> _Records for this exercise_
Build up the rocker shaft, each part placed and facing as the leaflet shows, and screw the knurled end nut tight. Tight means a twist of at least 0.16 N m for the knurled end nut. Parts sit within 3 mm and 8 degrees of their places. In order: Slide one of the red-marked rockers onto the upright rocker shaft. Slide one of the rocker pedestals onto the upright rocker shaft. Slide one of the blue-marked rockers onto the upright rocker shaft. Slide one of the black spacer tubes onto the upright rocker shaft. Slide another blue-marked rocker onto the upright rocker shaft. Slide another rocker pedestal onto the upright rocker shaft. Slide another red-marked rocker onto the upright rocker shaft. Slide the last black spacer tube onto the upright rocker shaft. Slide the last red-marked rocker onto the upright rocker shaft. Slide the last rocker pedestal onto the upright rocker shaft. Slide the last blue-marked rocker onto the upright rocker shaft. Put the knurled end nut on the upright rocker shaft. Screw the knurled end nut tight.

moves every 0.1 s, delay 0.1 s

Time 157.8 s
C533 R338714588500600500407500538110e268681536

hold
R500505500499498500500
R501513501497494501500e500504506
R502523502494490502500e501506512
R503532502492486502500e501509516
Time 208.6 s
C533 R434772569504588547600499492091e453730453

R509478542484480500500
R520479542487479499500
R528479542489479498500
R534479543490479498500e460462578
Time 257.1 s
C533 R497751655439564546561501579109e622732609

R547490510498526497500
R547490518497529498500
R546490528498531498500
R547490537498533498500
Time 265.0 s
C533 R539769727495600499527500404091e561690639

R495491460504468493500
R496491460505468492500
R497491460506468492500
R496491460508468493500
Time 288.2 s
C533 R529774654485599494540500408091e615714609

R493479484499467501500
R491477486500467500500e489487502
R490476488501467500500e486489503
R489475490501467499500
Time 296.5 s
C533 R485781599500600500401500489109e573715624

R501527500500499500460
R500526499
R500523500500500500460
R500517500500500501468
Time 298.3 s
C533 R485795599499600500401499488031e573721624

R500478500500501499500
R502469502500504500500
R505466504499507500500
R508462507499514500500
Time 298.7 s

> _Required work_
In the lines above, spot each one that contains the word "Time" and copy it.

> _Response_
Time 157.8 s
Time 208.6 s
Time 257.1 s
Time 265.0 s
Time 288.2 s
Time 296.5 s
Time 298.3 s
Time 298.7 s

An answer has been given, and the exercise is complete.